Laurent Furst, remuant député-maire (Les Républicains) de Molsheim, n’a pas pu attendre la rentrée pour relancer le siège politique contre la fusion des régions. Il faut aller vite, parce que le créneau de l’Alsace éternelle est sévèrement disputé, notamment par le député (LR) du Haut-Rhin, Jean-Louis Christ, le député (LR) et président du conseil départemental du Haut-Rhin Éric Straumann, le maire (LR) de Mulhouse Jean Rottner, etc.
C’est ce qui explique sans doute qu’aucun d’entre eux n’était au courant lundi après-midi du nouveau mouvement lancé par Laurent Furst, baptisé d’une manière assez directe « Rendez-nous l’Alsace ». Ce mouvement sera présenté officiellement vendredi, avec un site internet, une charte et une liste de signataires. Pour ce député du Bas-Rhin, l’Alsace n’a rien à faire dans la région « Grand Est » et devrait bénéficier des mêmes institutions que la Corse, à savoir un conseil régional et les deux conseils départementaux fusionnés en une collectivité unique.
Retour en 2013…
Oui, c’est bien ce qu’avait proposé l’actuel président de la région Grand Est, Philippe Richert (LR) aux Alsaciens, par référendum en avril 2013. Le résultat n’avait pas débouché sur un oui franc et massif comme Philippe Richert l’espérait. L’Alsace a donc laissé passer cette mini-réforme institutionnelle et la fusion des régions menée par le gouvernement est venue se superposer à tout ça ensuite.
Mais dans le processus, grâce notamment aux accents d’Alsace assassinée largement entretenus par une partie de la droite locale, le régionalisme alsacien a pris de l’ampleur, un sentiment vite capté par Unser Land. Le parti régionaliste a réalisé plus de 10% des suffrages exprimés lors des élections régionales de décembre 2015, des scores importants qui manquent à la droite notamment… dans la circonscription de Molsheim.

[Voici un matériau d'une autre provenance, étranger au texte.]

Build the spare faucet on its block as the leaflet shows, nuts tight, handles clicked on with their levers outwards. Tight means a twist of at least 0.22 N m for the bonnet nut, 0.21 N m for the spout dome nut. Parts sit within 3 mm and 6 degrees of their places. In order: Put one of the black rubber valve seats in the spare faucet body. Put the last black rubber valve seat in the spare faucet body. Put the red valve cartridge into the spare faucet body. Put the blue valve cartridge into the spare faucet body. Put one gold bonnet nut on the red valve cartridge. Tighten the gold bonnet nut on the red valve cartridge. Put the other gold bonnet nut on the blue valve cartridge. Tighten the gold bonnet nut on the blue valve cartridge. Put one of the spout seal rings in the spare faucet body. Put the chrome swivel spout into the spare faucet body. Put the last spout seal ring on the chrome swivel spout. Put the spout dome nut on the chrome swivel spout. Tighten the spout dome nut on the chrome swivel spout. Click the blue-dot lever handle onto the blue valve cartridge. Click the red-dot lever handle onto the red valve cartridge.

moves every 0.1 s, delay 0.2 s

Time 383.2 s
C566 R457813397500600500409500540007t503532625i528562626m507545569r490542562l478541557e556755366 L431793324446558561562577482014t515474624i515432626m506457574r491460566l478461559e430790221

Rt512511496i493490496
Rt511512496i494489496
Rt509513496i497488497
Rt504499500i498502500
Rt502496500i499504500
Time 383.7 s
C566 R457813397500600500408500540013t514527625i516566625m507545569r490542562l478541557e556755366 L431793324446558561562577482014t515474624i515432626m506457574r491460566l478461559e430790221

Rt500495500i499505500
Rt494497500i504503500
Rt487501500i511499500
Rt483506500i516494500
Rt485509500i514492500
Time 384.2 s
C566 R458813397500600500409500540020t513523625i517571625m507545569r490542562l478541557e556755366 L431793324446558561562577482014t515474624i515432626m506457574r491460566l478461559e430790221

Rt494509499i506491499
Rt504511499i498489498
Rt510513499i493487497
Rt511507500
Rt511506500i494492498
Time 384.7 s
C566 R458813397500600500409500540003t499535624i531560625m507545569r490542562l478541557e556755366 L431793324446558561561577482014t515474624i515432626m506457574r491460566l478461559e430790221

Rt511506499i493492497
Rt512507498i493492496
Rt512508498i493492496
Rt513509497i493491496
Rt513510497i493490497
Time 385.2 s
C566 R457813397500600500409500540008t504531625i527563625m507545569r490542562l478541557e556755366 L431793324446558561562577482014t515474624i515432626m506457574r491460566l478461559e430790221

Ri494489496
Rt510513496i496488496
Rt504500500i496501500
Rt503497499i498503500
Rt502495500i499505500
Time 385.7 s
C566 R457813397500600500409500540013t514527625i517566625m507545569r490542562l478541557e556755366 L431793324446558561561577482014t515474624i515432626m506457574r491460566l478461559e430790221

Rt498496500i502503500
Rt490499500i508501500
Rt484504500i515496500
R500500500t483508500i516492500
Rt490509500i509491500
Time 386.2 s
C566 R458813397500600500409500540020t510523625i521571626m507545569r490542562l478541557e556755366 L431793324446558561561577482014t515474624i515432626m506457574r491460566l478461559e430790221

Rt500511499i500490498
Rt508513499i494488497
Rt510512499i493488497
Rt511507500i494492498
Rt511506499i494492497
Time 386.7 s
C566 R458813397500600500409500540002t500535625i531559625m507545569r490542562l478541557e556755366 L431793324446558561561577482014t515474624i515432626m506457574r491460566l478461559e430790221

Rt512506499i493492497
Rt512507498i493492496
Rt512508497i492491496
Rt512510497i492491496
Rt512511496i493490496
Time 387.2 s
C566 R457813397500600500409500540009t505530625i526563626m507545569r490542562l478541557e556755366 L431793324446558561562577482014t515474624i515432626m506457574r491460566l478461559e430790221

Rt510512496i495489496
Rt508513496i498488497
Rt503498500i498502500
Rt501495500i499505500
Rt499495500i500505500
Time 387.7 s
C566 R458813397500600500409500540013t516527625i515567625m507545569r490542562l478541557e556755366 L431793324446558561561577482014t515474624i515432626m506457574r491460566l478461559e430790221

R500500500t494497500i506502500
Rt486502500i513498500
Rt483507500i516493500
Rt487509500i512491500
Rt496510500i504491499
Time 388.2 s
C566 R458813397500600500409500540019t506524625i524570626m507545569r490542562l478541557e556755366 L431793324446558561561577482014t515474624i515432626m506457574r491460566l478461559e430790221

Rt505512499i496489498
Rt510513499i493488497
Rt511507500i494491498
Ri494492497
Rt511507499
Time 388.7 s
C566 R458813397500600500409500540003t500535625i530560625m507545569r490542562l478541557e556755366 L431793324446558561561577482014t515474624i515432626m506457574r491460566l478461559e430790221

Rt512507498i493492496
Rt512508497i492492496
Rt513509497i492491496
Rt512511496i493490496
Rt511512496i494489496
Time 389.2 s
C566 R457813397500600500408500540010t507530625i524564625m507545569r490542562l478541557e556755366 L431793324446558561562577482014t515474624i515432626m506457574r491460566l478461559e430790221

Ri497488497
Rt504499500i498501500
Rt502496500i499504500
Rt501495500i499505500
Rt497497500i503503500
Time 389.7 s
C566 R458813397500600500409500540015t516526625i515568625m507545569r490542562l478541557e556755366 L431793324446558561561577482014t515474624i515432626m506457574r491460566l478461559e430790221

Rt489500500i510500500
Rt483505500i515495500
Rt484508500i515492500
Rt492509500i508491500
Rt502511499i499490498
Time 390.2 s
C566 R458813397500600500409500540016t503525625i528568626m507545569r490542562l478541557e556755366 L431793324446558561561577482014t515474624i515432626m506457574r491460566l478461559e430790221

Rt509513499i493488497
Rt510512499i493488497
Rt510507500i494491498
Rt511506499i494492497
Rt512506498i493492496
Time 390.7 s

En 2014, le coup régionaliste de l’été était venu de Jean Rottner
Laurent Furst espère donc surfer sur ce courant régionaliste, à l’occasion des échéances électorales de 2017 qui procéderont au renouvellement de son mandat de député. Il sera suivi par une partie de la droite locale, contre celle encore fidèle à Philippe Richert, ce qui promet quelques soubresauts à l’intérieur des sections alsaciennes de Les Républicains. Ainsi Jean-Rottner, également vice-président du conseil régional, n’a pas souhaité s’exprimer sur le mouvement de Laurent Furst. L’an dernier, à peu près à la même époque, le maire de Mulhouse avait lancé une « pétition pour l’Alsace » mais il est devenu beaucoup plus discret depuis…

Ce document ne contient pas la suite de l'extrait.